“你要乾什麼?”宋大良大驚失色,撲上去就要奪回那張契書,卻被洪家的護院攔住了。
“我要乾什麼?”宋桃挑著眉,火苗快速地席卷了紙箋。
她輕描淡寫地道:“你以為我要乾什麼?我的一百兩銀子,是那麼好得的?”
契書變成了一團灰熄,落在了紅彤彤的竹炭間。
宋大良顧不得和她計較,去奪那張寫著五千兩銀子的契書。
宋桃舉手。
契書被她高高揚在空中。
宋大良卻被洪家的護院死死地攔在幾步距離之外。
他忙踮起了腳,使勁地夠那份契書:“那是我的,是我的。這銀子有沒有落在我的手裡,銀樓有底子,官府也是查得出來的。”
契書的一角從他的指頭劃過,他更著急了:“你彆以為你燒了契書就行了,你彆忘了,你可是當眾許諾我每個月一百兩銀子的,你要是敢不給,你這窯廠就彆想開了。”
宋桃嗤笑,慢慢將那五千兩銀子的契書點了一個角。
“你以為人人都像你似的那麼蠢。”她慢慢地看著火苗在紙箋漫延,吞噬掉一個個的字,“買賣窯廠的契書你到底有沒有仔細看清楚,那五千兩銀子,是用來買窯廠的不錯,卻沒有明確說明窯廠的舊債是新東家承擔。行業中約定俗成,不是誰欠的債由誰還嗎?”

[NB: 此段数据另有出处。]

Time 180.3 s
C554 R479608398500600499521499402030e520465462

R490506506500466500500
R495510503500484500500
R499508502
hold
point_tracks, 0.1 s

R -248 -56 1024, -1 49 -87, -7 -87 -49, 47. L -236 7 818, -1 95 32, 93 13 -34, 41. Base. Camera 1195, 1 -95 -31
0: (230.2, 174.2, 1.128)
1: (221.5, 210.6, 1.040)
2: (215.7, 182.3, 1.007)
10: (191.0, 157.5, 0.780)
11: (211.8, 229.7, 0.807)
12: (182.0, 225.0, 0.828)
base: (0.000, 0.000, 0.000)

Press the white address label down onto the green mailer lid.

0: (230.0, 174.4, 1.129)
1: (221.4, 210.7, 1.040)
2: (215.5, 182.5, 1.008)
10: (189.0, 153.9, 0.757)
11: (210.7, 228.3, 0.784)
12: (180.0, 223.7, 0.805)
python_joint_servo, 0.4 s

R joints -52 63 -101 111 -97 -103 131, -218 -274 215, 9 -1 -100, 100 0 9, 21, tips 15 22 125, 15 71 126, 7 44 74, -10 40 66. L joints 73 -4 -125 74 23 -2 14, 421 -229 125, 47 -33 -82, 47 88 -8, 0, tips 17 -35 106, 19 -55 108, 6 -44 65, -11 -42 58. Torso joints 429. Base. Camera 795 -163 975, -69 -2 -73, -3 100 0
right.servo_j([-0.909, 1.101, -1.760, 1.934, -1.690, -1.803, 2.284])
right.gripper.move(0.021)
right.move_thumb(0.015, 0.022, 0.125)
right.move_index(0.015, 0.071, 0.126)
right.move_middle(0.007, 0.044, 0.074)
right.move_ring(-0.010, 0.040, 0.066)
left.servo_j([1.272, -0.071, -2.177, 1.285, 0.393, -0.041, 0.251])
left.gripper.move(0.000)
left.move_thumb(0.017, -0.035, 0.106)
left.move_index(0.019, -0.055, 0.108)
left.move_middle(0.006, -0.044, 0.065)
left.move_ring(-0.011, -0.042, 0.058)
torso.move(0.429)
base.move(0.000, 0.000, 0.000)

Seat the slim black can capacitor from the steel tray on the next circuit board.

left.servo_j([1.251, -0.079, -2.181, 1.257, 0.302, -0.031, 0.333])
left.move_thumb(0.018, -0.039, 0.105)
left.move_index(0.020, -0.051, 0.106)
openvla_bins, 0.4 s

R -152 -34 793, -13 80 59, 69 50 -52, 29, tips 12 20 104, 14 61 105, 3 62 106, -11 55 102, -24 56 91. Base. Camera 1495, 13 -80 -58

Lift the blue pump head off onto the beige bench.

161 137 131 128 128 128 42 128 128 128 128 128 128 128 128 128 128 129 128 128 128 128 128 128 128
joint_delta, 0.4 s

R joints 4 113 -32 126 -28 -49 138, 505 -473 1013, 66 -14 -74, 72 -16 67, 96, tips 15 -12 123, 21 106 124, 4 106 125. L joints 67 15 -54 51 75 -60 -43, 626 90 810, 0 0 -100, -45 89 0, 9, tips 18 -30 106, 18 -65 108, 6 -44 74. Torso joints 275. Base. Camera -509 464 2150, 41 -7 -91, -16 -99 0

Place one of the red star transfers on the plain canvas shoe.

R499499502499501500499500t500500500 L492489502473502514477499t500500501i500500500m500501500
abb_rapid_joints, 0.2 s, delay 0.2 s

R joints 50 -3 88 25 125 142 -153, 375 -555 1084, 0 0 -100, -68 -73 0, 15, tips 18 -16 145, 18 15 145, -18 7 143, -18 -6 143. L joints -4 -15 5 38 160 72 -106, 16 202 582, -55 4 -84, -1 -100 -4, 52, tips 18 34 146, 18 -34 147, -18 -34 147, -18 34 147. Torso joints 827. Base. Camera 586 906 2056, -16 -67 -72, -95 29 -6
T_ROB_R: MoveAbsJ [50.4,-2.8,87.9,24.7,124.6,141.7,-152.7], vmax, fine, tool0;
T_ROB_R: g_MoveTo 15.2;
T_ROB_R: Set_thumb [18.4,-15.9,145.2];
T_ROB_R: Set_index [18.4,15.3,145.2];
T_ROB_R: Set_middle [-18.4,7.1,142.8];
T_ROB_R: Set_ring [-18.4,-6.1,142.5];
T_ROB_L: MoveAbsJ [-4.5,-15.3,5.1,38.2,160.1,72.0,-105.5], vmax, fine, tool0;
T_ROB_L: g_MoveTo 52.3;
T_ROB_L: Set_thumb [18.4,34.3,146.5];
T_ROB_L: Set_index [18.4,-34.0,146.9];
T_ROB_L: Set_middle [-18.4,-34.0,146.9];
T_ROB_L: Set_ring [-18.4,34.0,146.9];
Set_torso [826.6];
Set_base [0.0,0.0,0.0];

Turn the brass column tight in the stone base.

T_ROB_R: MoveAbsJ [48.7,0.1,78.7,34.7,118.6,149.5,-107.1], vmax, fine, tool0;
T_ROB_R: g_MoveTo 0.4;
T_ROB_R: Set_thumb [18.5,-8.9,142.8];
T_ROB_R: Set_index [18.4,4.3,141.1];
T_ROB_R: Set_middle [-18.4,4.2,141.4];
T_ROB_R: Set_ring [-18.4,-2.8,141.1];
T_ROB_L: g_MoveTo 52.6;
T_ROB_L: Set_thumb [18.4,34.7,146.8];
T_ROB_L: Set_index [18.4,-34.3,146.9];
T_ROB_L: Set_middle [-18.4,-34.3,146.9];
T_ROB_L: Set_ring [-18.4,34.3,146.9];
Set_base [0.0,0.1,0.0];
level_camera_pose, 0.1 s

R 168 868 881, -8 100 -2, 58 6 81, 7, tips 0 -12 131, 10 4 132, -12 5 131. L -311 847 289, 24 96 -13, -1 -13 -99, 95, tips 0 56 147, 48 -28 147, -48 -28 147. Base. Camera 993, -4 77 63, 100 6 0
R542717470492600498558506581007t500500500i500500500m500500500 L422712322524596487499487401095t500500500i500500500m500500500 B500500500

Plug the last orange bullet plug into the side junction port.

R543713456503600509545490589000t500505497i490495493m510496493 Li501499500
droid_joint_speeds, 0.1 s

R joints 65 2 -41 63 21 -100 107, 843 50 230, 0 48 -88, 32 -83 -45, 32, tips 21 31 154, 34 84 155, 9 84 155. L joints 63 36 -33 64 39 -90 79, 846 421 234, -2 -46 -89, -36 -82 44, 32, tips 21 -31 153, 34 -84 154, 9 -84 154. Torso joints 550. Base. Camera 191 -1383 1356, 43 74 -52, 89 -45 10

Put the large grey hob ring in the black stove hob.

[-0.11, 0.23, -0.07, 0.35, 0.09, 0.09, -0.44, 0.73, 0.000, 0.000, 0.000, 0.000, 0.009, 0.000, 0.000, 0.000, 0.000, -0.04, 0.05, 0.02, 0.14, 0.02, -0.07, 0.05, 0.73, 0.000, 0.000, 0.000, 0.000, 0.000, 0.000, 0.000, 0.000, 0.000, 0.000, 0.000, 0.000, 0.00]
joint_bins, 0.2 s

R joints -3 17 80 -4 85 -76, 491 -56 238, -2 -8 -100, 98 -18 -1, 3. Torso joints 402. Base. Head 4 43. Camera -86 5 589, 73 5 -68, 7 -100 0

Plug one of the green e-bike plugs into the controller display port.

的確是有這樣的約定俗成。而且若是舊東家不承擔債務,則需要明確這一點。反而,舊東家承擔債務,是可以什麼都不寫的。
宋大良頓時滿頭大汗。
“你這個吃裡扒外的東西!”他奮力跳起,不再是去搶契書,而是要去打宋桃,“你忤逆父母,不孝不順,我要讓彆人都知道你是個什麼玩意!”
宋桃把燒成了灰的契書丟在火盆裡,吩咐洪家的護院:“麻煩你把他丟出去。”
洪家的護院一愣。
宋桃笑道:“他不是要讓彆人都知道我是個什麼玩意嗎?讓他去說去。我正好看看,彆人到底會怎麼看我!”
洪家的護院聞言還是猶豫片刻,這才把宋大良丟出門外。
賬房外的葡萄架下,窯廠的人正排隊和賬房算著自己的工錢,聽到動靜,幾百雙眼睛齊刷刷地望了過來。
宋大良指著賬房跳著腳就罵:“你個無父無母的東西,我以為我不敢把你的那些醃臢事說出去……”
隻是他剛罵了兩句,宋桃就滿臉歉意地從賬房走出來,對著排隊的眾人道:“不好意思,窯廠賣了五千兩銀子,得先把欠你們的工錢還有一些原料鋪子的貨款結清了,不能讓我爹全都拿走……”
眾人沒等她說完,已經全都開始起哄:“誰要是敢把賣窯廠的銀子拿走,我就跟他拚命!”
還有幾個沉不住氣的立刻跑了過來,架著宋大良就往賬房去:“宋老爺,您還是等洪家和三小姐接管了窯廠再走吧!”